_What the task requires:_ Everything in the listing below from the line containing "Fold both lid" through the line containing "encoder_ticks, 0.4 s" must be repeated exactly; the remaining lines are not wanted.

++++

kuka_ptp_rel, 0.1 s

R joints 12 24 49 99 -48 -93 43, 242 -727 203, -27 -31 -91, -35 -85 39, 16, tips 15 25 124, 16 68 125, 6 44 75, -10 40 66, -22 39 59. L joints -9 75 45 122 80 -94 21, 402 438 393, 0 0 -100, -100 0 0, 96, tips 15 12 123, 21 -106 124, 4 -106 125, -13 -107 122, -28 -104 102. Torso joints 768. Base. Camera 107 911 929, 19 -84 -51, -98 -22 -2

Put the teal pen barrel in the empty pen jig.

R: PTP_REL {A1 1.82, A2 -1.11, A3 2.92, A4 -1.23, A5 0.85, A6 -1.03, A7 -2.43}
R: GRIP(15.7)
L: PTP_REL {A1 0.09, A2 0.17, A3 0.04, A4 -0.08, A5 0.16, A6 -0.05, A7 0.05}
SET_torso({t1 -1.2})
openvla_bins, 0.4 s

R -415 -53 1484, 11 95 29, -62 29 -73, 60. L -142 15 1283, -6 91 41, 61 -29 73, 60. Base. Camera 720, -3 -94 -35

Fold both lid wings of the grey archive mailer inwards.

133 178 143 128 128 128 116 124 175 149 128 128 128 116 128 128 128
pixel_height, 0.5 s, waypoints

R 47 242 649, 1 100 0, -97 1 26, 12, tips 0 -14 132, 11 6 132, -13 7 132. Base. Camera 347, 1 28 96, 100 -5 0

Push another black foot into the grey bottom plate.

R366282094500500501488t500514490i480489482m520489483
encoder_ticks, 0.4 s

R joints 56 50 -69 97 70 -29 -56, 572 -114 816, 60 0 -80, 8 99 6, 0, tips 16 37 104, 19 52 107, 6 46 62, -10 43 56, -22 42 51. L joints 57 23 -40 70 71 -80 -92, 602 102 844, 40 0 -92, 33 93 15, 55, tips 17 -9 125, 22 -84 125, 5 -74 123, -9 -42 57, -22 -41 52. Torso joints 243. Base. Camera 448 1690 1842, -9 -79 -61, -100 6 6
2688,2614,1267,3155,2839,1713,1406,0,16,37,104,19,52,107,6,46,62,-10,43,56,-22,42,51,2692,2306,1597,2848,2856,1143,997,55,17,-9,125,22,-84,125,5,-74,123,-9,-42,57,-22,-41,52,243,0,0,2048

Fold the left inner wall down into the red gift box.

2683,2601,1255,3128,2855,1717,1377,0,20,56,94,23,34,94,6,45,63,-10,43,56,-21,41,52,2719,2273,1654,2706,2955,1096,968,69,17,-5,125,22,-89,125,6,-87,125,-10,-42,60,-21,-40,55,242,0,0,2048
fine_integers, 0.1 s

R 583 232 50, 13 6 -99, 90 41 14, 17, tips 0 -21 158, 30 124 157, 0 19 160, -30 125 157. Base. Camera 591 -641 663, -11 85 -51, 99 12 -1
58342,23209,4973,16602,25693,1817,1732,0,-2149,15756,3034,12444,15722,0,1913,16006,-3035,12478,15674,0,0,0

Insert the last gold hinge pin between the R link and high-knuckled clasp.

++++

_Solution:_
Fold both lid wings of the grey archive mailer inwards.

133 178 143 128 128 128 116 124 175 149 128 128 128 116 128 128 128
pixel_height, 0.5 s, waypoints

R 47 242 649, 1 100 0, -97 1 26, 12, tips 0 -14 132, 11 6 132, -13 7 132. Base. Camera 347, 1 28 96, 100 -5 0

Push another black foot into the grey bottom plate.

R366282094500500501488t500514490i480489482m520489483
encoder_ticks, 0.4 s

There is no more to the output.